To further enhance self-service, we have developed an API that provides users with an interface to manage their own clusters. This API is supported by a user-friendly UI that allows for an easy management of clusters.
Please note: All values are example values and do not reflect actual cluster information.
Lastly, to ensure that our clusters are secure and adhere to best practices, we use tools like our custom CaaS Inspector, which is based on Popeye, to inspect our clusters and identify areas for improvement. Based on our experience and industry best practices, the CaaS Inspector calculates a score for the clusters, providing insight into the overall condition of the clusters’ configuration.
What’s Next?
Going forward, we are excited about the next steps for our usage of Cluster API, especially when leveraging Cluster API Runtime SDK to further enhance the capabilities of our cluster management system.

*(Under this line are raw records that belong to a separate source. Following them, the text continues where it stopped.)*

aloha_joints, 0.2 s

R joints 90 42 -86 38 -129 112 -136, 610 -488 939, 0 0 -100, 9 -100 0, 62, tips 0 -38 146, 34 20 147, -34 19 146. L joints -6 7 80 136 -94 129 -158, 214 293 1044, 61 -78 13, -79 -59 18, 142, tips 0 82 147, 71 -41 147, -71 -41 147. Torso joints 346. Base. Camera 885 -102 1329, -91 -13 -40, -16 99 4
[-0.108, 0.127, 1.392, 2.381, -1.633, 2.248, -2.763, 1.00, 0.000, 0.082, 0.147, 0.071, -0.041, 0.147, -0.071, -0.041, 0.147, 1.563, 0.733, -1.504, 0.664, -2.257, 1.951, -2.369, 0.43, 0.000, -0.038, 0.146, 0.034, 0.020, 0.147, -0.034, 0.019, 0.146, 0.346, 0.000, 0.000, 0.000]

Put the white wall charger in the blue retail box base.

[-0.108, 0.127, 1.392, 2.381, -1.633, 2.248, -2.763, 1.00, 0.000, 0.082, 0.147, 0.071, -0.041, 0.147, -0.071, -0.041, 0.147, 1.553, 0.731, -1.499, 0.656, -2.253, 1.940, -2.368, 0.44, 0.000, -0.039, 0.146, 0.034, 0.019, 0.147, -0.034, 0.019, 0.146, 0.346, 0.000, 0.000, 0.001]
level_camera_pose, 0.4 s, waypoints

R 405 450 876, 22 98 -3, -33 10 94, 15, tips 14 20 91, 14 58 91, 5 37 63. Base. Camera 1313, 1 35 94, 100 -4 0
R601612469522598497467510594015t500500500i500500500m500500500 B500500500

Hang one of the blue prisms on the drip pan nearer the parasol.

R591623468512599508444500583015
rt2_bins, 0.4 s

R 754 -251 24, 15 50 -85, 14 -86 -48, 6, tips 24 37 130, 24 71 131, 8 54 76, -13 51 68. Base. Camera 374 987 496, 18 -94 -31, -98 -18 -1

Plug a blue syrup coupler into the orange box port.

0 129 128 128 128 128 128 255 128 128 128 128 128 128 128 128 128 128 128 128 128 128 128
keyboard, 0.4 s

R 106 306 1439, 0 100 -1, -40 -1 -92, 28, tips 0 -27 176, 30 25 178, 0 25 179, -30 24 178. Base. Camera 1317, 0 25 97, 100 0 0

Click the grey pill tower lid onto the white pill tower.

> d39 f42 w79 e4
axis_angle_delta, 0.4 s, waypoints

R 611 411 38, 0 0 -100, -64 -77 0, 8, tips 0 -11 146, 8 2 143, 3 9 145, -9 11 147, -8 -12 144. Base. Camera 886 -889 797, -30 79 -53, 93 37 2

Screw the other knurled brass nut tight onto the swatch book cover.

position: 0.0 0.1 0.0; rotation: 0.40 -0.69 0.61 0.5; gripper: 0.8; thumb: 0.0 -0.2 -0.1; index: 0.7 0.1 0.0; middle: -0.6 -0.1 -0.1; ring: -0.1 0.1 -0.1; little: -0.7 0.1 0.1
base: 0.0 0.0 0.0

In addition, we are exploring GitOps with FluxCD as a means of deploying add-ons like metrics exporters or custom controllers to the workload clusters. While currently relying on Ansible for this purpose, GitOps would allow us to reconcile these add-ons for more efficient version control and management.
Furthermore, we are planning on building a custom cluster controller that will handle all necessary meta information in CRDs for the clusters, as well as, the infrastructure that must be created before Cluster API can provision clusters. This will provide us with even more flexibility and control over our cluster management system and help us to further optimize our workflows while increasing the stability and scalability of our Kubernetes fleet.